All the guidelines mentioned above are for studies in human or with human samples. Many of these guidelines are equally relevant for studies on other organisms. There are some specific instructions for researchers working on other organisms, those for veterinary clinical pathology 48 and Animals in Research Reporting In Vivo Experiments (ARRIVE) guidelines for animal research 49 being examples.

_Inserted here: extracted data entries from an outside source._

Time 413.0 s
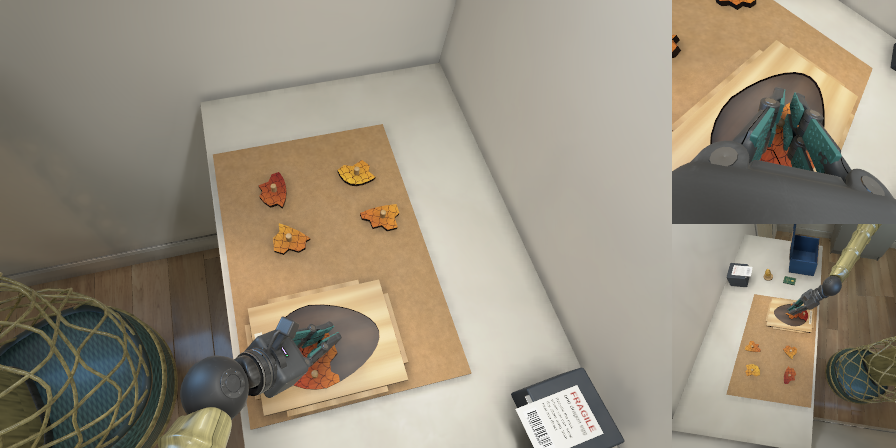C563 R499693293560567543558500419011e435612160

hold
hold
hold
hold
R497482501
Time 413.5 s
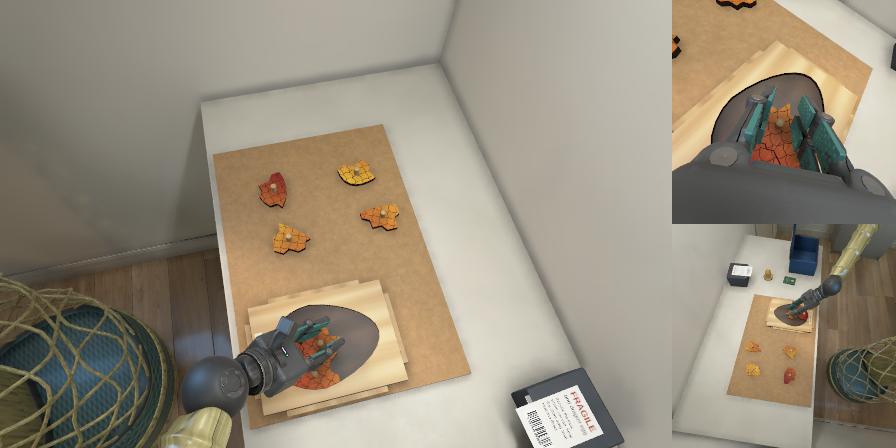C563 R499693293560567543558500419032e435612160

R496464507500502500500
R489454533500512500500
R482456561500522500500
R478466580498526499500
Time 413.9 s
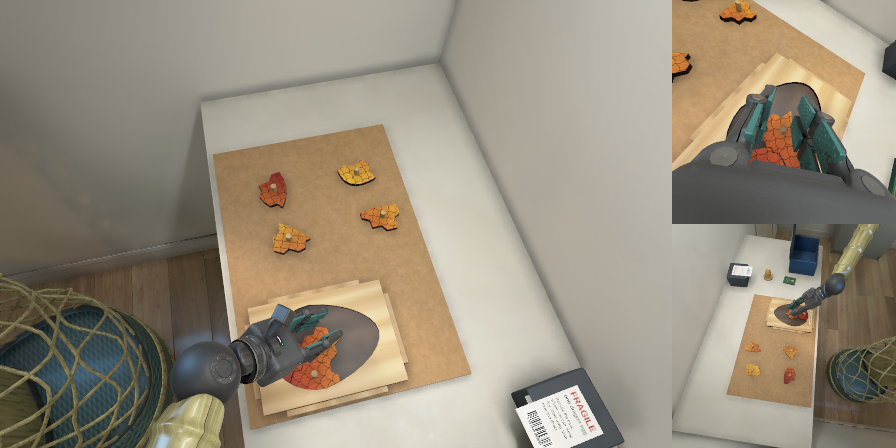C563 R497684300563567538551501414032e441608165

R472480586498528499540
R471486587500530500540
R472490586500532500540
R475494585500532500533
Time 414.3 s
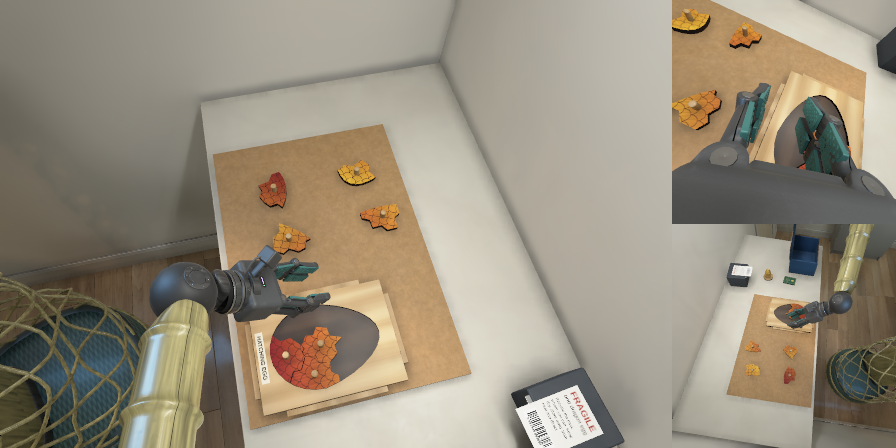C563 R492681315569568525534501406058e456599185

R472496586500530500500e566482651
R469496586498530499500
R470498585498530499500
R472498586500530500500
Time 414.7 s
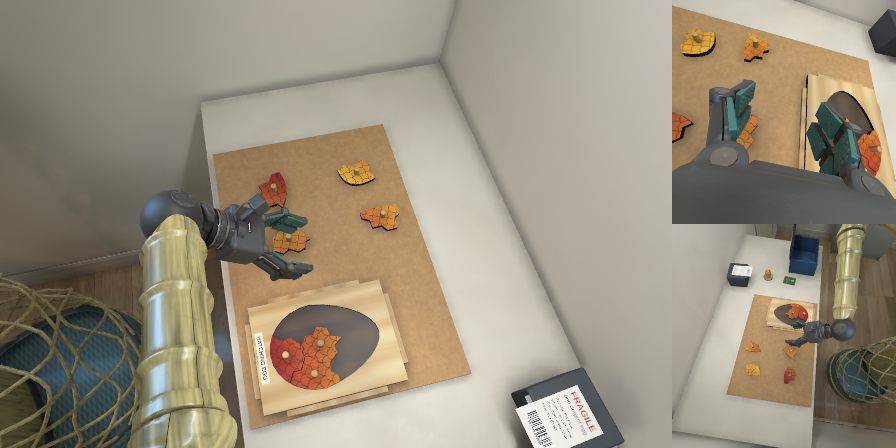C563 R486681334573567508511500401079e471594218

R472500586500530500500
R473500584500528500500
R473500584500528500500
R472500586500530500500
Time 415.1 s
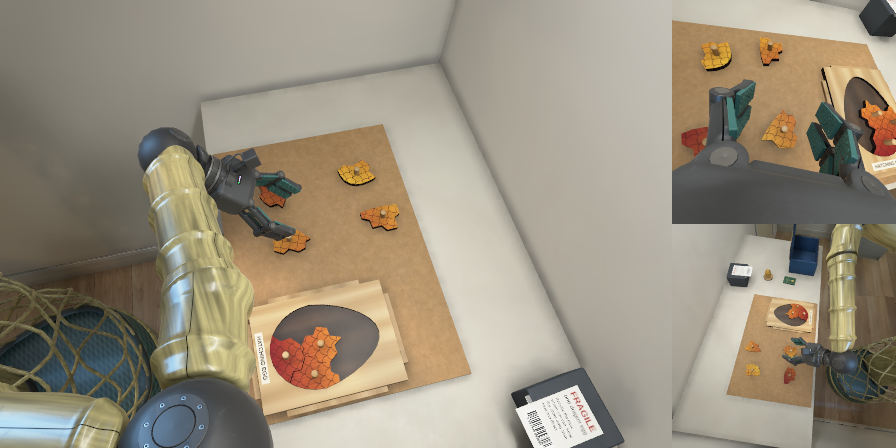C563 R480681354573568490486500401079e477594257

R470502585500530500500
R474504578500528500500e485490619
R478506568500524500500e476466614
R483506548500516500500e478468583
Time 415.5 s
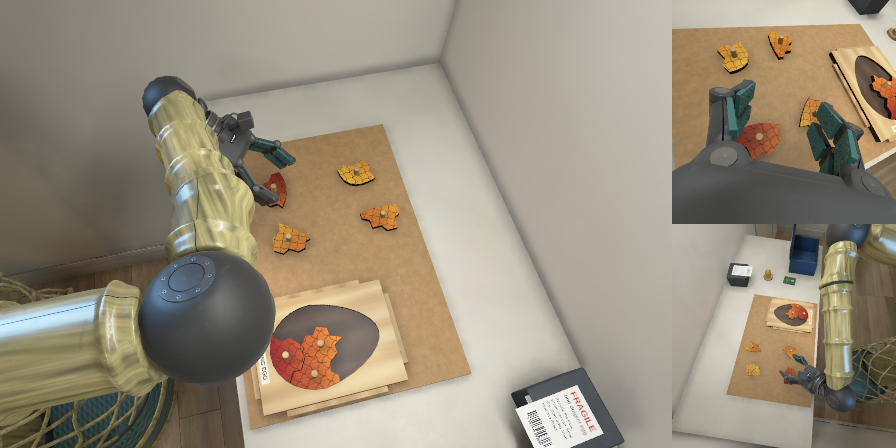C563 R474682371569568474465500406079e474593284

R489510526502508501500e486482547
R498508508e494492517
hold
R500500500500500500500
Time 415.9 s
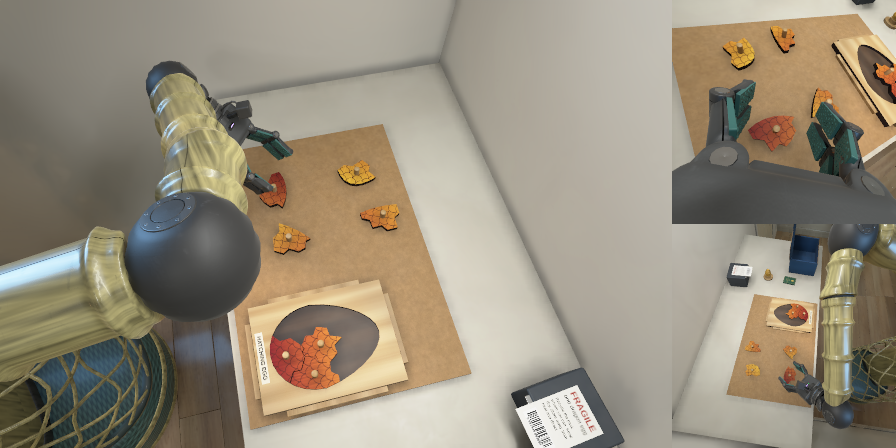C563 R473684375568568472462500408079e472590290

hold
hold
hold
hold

Thus, instructions and guidelines for proper reporting are available for many types of studies and can be applied also to related investigations. The problem is that these guidelines are not followed or just some part of them are followed, animal studies being an example where progress in systematic description has been slow despite availability of recommendations for a decade. 24 As replication of poikilosis studies demand for even more detailed description of the methods and study protocols than currently customary, it is essential to increase the quality of publications in this respect. Most journals allow supplements where the details can be distributed. Systematic reporting with proper metadata will facilitate also computerized data analyses.

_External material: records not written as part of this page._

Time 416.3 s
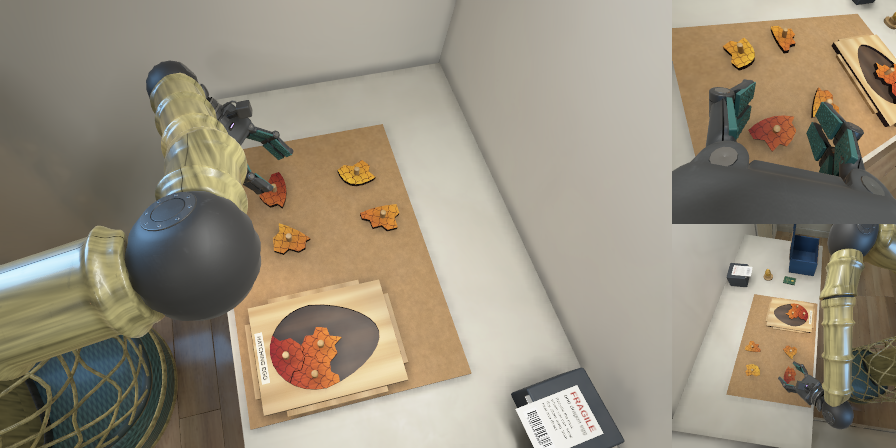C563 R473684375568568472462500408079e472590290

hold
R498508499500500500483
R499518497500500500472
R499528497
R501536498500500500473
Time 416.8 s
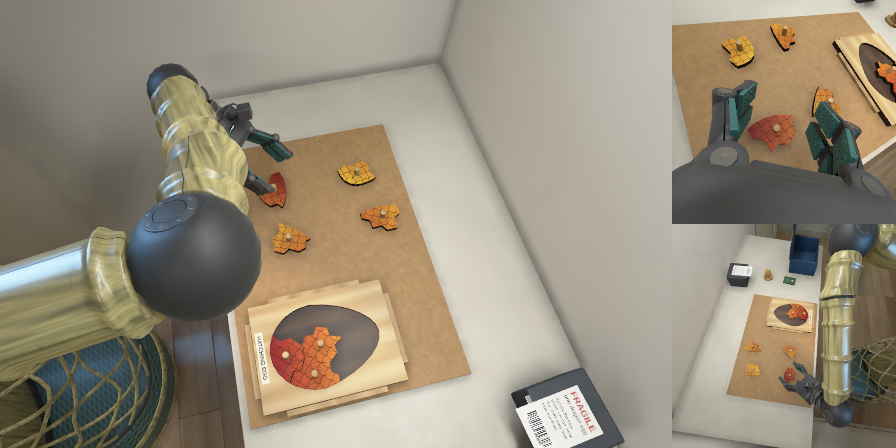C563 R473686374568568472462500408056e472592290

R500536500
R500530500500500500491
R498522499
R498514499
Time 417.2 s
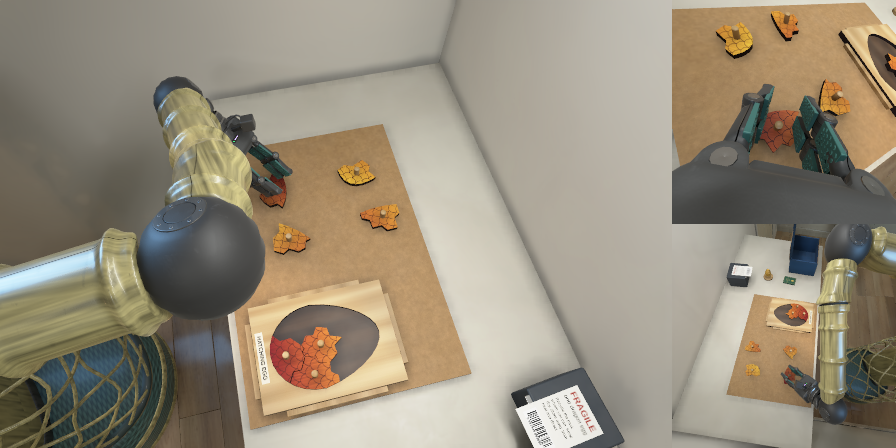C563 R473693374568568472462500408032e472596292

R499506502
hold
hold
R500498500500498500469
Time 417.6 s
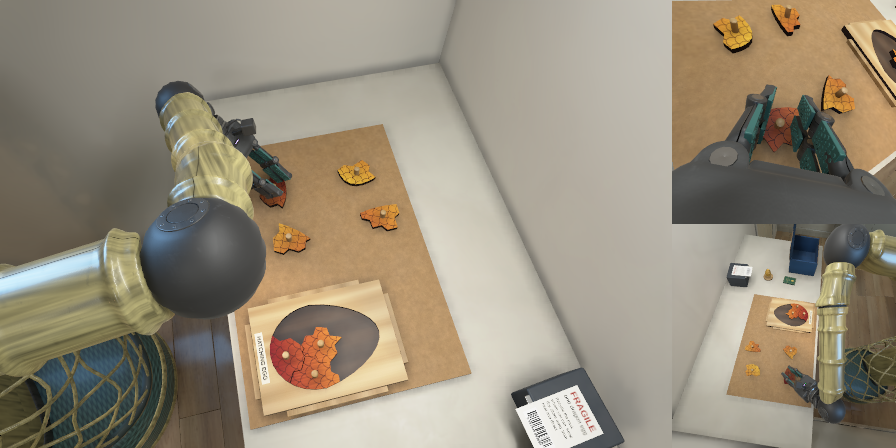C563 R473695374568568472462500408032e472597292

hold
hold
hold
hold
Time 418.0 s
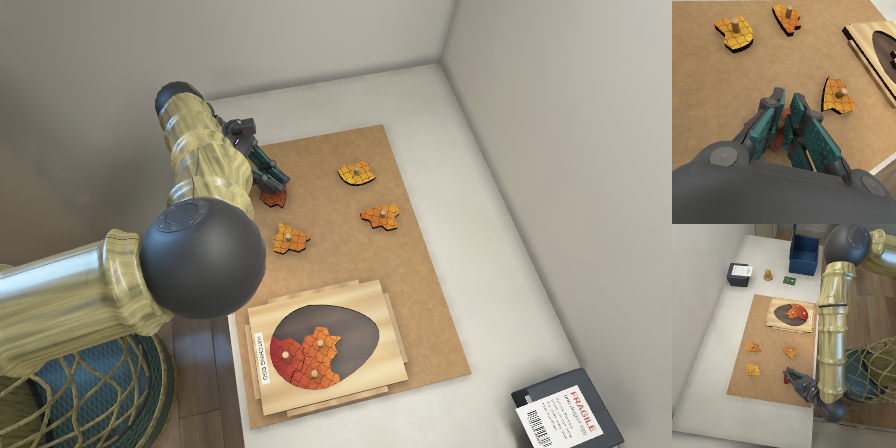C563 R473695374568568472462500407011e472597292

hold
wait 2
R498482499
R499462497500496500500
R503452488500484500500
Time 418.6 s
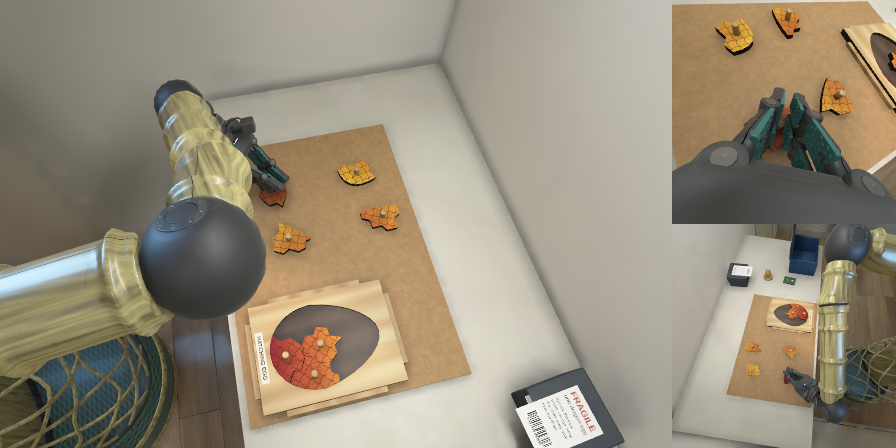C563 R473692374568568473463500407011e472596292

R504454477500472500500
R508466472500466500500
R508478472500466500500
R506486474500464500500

Even when full descriptions of methods and approaches are available, repeatability may be difficult to achieve in different laboratories. Some 100,000 Caenorhabditis elegans worms were needed to reproduce studies on effects of drug‐like molecule treatments in three laboratories 50 despite very close collaboration and harmonization of approaches, joint purchase of reagents etc. For example, differences in temperature fluctuations of incubators and lab benches had significant effects. Internal replication of studies at US Defense Advanced Research Projects Agency (DARPA) indicated numerous factors ranging from reagents to flow rates etc. as instrumental for reproducibility. 51 The authors present a list of items to follow including documentation of reagents, following how experiment is done by other researcher, stating ranges instead of single numbers (i.e. poikilosis), testing cells before shipping, double checking protocols, having a designated person for communication and keeping data analysis software and pipelines up to date. Replication studies demand for close and intense collaboration, communication and attention to all details.
Special attention has to be paid to the choice of research objects. Misidentification of cell lines is a common problem in literature. ICLAC Register of Misidentified Cell Lines version 10 (iclac.org/databases/cross‐contaminations/) lists 537 misidentified cell lines where no authentic stock is known and 71 cell lines where authentic stock is known to exist. Publications based on or using these cell lines are of suspect. Over 32,000 articles report studies on these cell lines and they were estimated to be cited half a million times. 52 Literature is thus littered with irrelevant and irreproducible studies and citations to them.
10. DISCUSSION
As poikilosis affects all systems, it should be regarded when designing and conducting measurements. Current systems, practices and methods have not been designed and optimized for this purpose. Although some of them may be appropriate for the task in some cases, there is need for new solutions throughout the measurement process and data analysis.
Interval arithmetic could be used for poikilosis‐related calculations of heterogeneity in some mathematical operations. Probabilistic and fuzzy logic are potential approaches as they provide mathematical means to represent vagueness, uncertainty and imprecise information, that is, poikilosis data. Fuzzy logic is already used for clinical diagnosis of some diseases 53 , 54 as well as in several other applications in medicine and life sciences. 55 , 56 , 57
When heterogeneity in a system is not properly treated, researchers make overoptimistic estimates of the significance of results due to statistical significance filter. 58 In such cases, the magnitude of effect can be exaggerated in small studies. Consideration of poikilosis throughout experimental studies and measurements demands for new types of analysis methods and statistical analyses. Some of the existing methods can be used, especially when there is very low level of heterogeneity; however, inclusion of more extensive poikilosis will only be possible with new analytical methods.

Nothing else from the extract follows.